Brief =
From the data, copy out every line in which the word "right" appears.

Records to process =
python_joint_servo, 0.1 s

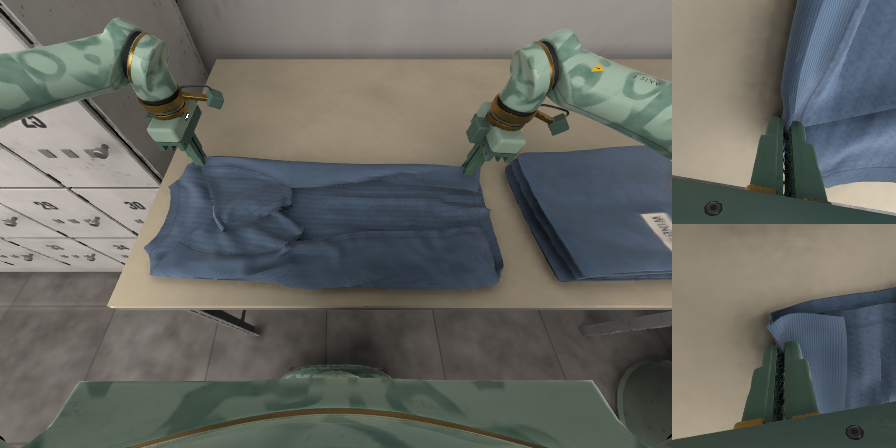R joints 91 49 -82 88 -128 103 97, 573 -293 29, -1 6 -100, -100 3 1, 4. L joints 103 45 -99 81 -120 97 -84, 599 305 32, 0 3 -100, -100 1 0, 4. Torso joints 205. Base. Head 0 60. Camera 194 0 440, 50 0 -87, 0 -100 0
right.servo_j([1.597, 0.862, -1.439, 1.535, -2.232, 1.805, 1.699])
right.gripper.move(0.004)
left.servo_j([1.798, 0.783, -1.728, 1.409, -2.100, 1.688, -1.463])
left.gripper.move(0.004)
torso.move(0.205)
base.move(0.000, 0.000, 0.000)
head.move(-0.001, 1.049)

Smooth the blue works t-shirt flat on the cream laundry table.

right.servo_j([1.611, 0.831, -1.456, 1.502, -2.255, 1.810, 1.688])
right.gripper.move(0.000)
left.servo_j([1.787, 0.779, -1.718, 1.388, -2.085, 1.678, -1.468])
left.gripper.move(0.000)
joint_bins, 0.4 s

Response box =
right.servo_j([1.597, 0.862, -1.439, 1.535, -2.232, 1.805, 1.699])
right.gripper.move(0.004)
right.servo_j([1.611, 0.831, -1.456, 1.502, -2.255, 1.810, 1.688])
right.gripper.move(0.000)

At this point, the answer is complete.